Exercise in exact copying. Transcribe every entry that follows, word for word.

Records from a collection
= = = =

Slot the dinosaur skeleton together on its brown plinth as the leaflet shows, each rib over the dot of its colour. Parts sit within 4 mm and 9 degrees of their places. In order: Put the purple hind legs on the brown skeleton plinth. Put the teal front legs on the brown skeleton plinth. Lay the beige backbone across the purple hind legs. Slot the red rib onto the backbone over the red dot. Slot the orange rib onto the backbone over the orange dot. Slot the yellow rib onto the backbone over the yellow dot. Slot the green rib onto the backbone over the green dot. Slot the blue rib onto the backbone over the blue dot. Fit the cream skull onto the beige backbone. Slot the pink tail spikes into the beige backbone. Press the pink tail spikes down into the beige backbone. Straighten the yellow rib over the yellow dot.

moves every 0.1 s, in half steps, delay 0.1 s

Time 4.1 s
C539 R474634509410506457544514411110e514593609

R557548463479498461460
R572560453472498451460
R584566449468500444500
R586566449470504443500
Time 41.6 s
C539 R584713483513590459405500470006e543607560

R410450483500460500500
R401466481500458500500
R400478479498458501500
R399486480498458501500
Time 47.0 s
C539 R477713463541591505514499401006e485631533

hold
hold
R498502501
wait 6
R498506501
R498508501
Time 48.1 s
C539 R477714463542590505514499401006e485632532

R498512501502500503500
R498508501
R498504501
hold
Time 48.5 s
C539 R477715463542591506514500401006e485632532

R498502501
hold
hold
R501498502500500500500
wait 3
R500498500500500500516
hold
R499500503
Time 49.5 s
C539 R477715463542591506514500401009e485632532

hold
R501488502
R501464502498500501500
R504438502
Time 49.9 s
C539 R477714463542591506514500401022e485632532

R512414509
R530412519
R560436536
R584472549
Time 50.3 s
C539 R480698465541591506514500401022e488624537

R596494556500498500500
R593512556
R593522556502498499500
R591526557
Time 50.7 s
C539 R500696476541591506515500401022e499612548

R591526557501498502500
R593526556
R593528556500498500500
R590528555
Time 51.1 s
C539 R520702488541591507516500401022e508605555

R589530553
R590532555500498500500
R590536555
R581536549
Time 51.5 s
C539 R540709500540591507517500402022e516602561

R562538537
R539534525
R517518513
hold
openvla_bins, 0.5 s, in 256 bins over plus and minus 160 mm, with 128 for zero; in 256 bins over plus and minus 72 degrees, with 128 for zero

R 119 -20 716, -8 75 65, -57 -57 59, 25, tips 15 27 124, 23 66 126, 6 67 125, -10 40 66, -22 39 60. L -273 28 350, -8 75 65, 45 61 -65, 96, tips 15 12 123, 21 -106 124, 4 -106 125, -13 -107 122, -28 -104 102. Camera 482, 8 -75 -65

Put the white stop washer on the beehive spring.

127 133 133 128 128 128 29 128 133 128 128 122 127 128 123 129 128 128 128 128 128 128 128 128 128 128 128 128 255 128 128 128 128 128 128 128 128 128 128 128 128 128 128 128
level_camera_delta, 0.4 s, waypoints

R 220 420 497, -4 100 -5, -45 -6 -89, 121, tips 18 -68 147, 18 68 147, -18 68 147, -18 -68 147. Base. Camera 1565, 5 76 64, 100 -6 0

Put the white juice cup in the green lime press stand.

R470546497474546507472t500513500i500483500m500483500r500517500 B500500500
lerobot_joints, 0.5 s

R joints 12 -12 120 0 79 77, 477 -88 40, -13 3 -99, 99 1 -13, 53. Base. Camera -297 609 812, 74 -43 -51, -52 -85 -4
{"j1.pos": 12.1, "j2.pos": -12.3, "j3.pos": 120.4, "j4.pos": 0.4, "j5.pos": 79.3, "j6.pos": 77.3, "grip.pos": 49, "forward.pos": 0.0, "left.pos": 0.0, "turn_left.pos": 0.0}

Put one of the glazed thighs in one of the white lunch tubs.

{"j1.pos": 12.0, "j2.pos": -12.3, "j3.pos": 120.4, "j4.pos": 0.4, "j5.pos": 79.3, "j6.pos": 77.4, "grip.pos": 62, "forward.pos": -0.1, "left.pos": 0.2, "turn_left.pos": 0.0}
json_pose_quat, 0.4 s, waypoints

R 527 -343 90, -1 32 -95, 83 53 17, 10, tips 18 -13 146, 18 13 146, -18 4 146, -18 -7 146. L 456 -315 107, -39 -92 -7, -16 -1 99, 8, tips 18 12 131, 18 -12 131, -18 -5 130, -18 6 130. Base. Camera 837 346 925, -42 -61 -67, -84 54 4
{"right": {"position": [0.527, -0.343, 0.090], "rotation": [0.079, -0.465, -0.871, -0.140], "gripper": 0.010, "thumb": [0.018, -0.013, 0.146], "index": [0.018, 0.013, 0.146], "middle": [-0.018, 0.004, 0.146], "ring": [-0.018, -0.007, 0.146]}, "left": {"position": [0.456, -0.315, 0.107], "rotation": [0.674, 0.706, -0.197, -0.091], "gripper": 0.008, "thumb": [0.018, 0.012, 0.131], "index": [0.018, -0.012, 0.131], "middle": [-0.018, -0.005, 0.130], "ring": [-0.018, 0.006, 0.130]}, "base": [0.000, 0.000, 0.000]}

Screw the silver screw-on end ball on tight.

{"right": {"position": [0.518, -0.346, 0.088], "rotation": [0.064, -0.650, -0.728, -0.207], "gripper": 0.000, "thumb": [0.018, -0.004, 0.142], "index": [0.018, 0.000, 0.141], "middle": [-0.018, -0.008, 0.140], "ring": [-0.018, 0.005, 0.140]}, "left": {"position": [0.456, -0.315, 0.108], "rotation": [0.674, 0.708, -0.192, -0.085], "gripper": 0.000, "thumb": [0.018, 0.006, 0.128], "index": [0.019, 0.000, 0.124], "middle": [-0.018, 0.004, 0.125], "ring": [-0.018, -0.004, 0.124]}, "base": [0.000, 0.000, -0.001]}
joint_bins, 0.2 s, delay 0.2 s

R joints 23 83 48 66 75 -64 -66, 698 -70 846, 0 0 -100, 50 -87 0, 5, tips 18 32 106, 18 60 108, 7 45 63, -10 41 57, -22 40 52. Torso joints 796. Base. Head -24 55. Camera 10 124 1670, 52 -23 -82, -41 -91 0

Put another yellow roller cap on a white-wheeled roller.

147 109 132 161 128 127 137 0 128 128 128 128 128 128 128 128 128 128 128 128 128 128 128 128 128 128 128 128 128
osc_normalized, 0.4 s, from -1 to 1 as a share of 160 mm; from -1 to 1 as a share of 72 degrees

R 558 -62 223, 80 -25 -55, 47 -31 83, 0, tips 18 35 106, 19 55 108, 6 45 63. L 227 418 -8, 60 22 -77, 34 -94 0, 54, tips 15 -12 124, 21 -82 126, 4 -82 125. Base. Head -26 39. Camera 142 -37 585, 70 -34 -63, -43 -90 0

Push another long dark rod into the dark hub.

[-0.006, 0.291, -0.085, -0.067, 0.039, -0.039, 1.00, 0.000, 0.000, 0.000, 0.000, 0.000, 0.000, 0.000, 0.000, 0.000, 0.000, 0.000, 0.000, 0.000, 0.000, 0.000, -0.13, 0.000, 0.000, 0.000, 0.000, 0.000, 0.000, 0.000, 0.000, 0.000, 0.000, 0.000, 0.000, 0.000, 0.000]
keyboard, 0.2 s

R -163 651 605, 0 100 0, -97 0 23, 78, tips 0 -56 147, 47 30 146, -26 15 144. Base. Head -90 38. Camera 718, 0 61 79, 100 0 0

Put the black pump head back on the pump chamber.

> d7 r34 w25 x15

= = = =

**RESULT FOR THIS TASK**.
Slot the dinosaur skeleton together on its brown plinth as the leaflet shows, each rib over the dot of its colour. Parts sit within 4 mm and 9 degrees of their places. In order: Put the purple hind legs on the brown skeleton plinth. Put the teal front legs on the brown skeleton plinth. Lay the beige backbone across the purple hind legs. Slot the red rib onto the backbone over the red dot. Slot the orange rib onto the backbone over the orange dot. Slot the yellow rib onto the backbone over the yellow dot. Slot the green rib onto the backbone over the green dot. Slot the blue rib onto the backbone over the blue dot. Fit the cream skull onto the beige backbone. Slot the pink tail spikes into the beige backbone. Press the pink tail spikes down into the beige backbone. Straighten the yellow rib over the yellow dot.

moves every 0.1 s, in half steps, delay 0.1 s

Time 4.1 s
C539 R474634509410506457544514411110e514593609

R557548463479498461460
R572560453472498451460
R584566449468500444500
R586566449470504443500
Time 41.6 s
C539 R584713483513590459405500470006e543607560

R410450483500460500500
R401466481500458500500
R400478479498458501500
R399486480498458501500
Time 47.0 s
C539 R477713463541591505514499401006e485631533

hold
hold
R498502501
wait 6
R498506501
R498508501
Time 48.1 s
C539 R477714463542590505514499401006e485632532

R498512501502500503500
R498508501
R498504501
hold
Time 48.5 s
C539 R477715463542591506514500401006e485632532

R498502501
hold
hold
R501498502500500500500
wait 3
R500498500500500500516
hold
R499500503
Time 49.5 s
C539 R477715463542591506514500401009e485632532

hold
R501488502
R501464502498500501500
R504438502
Time 49.9 s
C539 R477714463542591506514500401022e485632532

R512414509
R530412519
R560436536
R584472549
Time 50.3 s
C539 R480698465541591506514500401022e488624537

R596494556500498500500
R593512556
R593522556502498499500
R591526557
Time 50.7 s
C539 R500696476541591506515500401022e499612548

R591526557501498502500
R593526556
R593528556500498500500
R590528555
Time 51.1 s
C539 R520702488541591507516500401022e508605555

R589530553
R590532555500498500500
R590536555
R581536549
Time 51.5 s
C539 R540709500540591507517500402022e516602561

R562538537
R539534525
R517518513
hold
openvla_bins, 0.5 s, in 256 bins over plus and minus 160 mm, with 128 for zero; in 256 bins over plus and minus 72 degrees, with 128 for zero

R 119 -20 716, -8 75 65, -57 -57 59, 25, tips 15 27 124, 23 66 126, 6 67 125, -10 40 66, -22 39 60. L -273 28 350, -8 75 65, 45 61 -65, 96, tips 15 12 123, 21 -106 124, 4 -106 125, -13 -107 122, -28 -104 102. Camera 482, 8 -75 -65

Put the white stop washer on the beehive spring.

127 133 133 128 128 128 29 128 133 128 128 122 127 128 123 129 128 128 128 128 128 128 128 128 128 128 128 128 255 128 128 128 128 128 128 128 128 128 128 128 128 128 128 128
level_camera_delta, 0.4 s, waypoints

R 220 420 497, -4 100 -5, -45 -6 -89, 121, tips 18 -68 147, 18 68 147, -18 68 147, -18 -68 147. Base. Camera 1565, 5 76 64, 100 -6 0

Put the white juice cup in the green lime press stand.

R470546497474546507472t500513500i500483500m500483500r500517500 B500500500
lerobot_joints, 0.5 s

R joints 12 -12 120 0 79 77, 477 -88 40, -13 3 -99, 99 1 -13, 53. Base. Camera -297 609 812, 74 -43 -51, -52 -85 -4
{"j1.pos": 12.1, "j2.pos": -12.3, "j3.pos": 120.4, "j4.pos": 0.4, "j5.pos": 79.3, "j6.pos": 77.3, "grip.pos": 49, "forward.pos": 0.0, "left.pos": 0.0, "turn_left.pos": 0.0}

Put one of the glazed thighs in one of the white lunch tubs.

{"j1.pos": 12.0, "j2.pos": -12.3, "j3.pos": 120.4, "j4.pos": 0.4, "j5.pos": 79.3, "j6.pos": 77.4, "grip.pos": 62, "forward.pos": -0.1, "left.pos": 0.2, "turn_left.pos": 0.0}
json_pose_quat, 0.4 s, waypoints

R 527 -343 90, -1 32 -95, 83 53 17, 10, tips 18 -13 146, 18 13 146, -18 4 146, -18 -7 146. L 456 -315 107, -39 -92 -7, -16 -1 99, 8, tips 18 12 131, 18 -12 131, -18 -5 130, -18 6 130. Base. Camera 837 346 925, -42 -61 -67, -84 54 4
{"right": {"position": [0.527, -0.343, 0.090], "rotation": [0.079, -0.465, -0.871, -0.140], "gripper": 0.010, "thumb": [0.018, -0.013, 0.146], "index": [0.018, 0.013, 0.146], "middle": [-0.018, 0.004, 0.146], "ring": [-0.018, -0.007, 0.146]}, "left": {"position": [0.456, -0.315, 0.107], "rotation": [0.674, 0.706, -0.197, -0.091], "gripper": 0.008, "thumb": [0.018, 0.012, 0.131], "index": [0.018, -0.012, 0.131], "middle": [-0.018, -0.005, 0.130], "ring": [-0.018, 0.006, 0.130]}, "base": [0.000, 0.000, 0.000]}

Screw the silver screw-on end ball on tight.

{"right": {"position": [0.518, -0.346, 0.088], "rotation": [0.064, -0.650, -0.728, -0.207], "gripper": 0.000, "thumb": [0.018, -0.004, 0.142], "index": [0.018, 0.000, 0.141], "middle": [-0.018, -0.008, 0.140], "ring": [-0.018, 0.005, 0.140]}, "left": {"position": [0.456, -0.315, 0.108], "rotation": [0.674, 0.708, -0.192, -0.085], "gripper": 0.000, "thumb": [0.018, 0.006, 0.128], "index": [0.019, 0.000, 0.124], "middle": [-0.018, 0.004, 0.125], "ring": [-0.018, -0.004, 0.124]}, "base": [0.000, 0.000, -0.001]}
joint_bins, 0.2 s, delay 0.2 s

R joints 23 83 48 66 75 -64 -66, 698 -70 846, 0 0 -100, 50 -87 0, 5, tips 18 32 106, 18 60 108, 7 45 63, -10 41 57, -22 40 52. Torso joints 796. Base. Head -24 55. Camera 10 124 1670, 52 -23 -82, -41 -91 0

Put another yellow roller cap on a white-wheeled roller.

147 109 132 161 128 127 137 0 128 128 128 128 128 128 128 128 128 128 128 128 128 128 128 128 128 128 128 128 128
osc_normalized, 0.4 s, from -1 to 1 as a share of 160 mm; from -1 to 1 as a share of 72 degrees

R 558 -62 223, 80 -25 -55, 47 -31 83, 0, tips 18 35 106, 19 55 108, 6 45 63. L 227 418 -8, 60 22 -77, 34 -94 0, 54, tips 15 -12 124, 21 -82 126, 4 -82 125. Base. Head -26 39. Camera 142 -37 585, 70 -34 -63, -43 -90 0

Push another long dark rod into the dark hub.

[-0.006, 0.291, -0.085, -0.067, 0.039, -0.039, 1.00, 0.000, 0.000, 0.000, 0.000, 0.000, 0.000, 0.000, 0.000, 0.000, 0.000, 0.000, 0.000, 0.000, 0.000, 0.000, -0.13, 0.000, 0.000, 0.000, 0.000, 0.000, 0.000, 0.000, 0.000, 0.000, 0.000, 0.000, 0.000, 0.000, 0.000]
keyboard, 0.2 s

R -163 651 605, 0 100 0, -97 0 23, 78, tips 0 -56 147, 47 30 146, -26 15 144. Base. Head -90 38. Camera 718, 0 61 79, 100 0 0

Put the black pump head back on the pump chamber.

> d7 r34 w25 x15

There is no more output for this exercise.